Linear and Weakly Nonlinear Models of Wind Generated Surface Waves in Finite Depth

This work regards the extension of the Miles’ and Jeffreys’ theories of growth of wind-waves in water of finite depth. It is divided in two major sections. The first one corresponds to the surface water waves in a linear regimes and the second one to the surface water waver considered in a weak nonlinear, dispersive and anti-dissipative regime. In the linear regime, we extend the Miles’ theory of wind wave amplification to finite depth. The dispersion relation provides a wave growth rate depending to depth.

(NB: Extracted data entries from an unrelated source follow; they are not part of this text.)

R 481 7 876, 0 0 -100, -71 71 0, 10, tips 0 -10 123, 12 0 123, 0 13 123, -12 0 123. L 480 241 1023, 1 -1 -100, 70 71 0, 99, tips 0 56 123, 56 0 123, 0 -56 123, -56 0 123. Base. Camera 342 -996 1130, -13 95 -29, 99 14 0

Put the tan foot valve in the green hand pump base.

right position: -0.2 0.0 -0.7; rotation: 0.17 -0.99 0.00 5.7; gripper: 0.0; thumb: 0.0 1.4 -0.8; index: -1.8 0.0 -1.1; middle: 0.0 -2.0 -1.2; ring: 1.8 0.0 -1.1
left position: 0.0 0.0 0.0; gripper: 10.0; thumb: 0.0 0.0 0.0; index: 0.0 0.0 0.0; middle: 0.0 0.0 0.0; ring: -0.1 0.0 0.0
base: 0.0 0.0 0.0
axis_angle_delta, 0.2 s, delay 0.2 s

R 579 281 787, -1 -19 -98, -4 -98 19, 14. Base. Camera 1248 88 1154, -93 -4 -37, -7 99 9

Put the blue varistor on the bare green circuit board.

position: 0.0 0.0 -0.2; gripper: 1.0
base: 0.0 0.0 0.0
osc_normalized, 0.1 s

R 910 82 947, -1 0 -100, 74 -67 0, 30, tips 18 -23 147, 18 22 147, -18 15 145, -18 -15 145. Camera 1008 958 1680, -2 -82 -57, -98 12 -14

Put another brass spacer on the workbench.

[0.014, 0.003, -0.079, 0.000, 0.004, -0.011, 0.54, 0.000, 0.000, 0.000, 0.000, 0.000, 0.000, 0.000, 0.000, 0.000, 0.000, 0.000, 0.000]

A dimensionless water depth parameter depending to depth and a characteristic wind speed, induces a family of curves representing the wave growth as a function of the wave phase velocity and the wind speed. We obtain a good agreement between our theoretical results and the data from the Australian Shallow Water Experiment as well as the data from the Lake George experiment. In a weakly nonlinear regime the evolution of wind waves in finite depth is reduced to an anti-dissipative Kortewegde Vries-Burgers equation and its solitary wave solution is exhibited. Anti-dissipation phenomenon accelerates the solitary wave and increases its amplitude which leads to its blow-up and breaking. Blow-up is a nonlinear, dispersive and anti-dissipative phenomenon which occurs in finite time. A consequence of anti-dissipation is that any solitary waves’ adjacent planes of constants phases acquire different velocities and accelerations and ends to breaking which occurs in finite space and in a finite time prior to the blow-up. It worth remarking that the theoretical amplitude growth breaking time are both testable in the usual experimental facilities. At the end, in the context of wind forced waves in finite depth, the nonlinear Schrödinger equation is derived and for weak wind inputs, the Akhmediev, Peregrine and Kuznetsov-Ma breather solutions are obtained.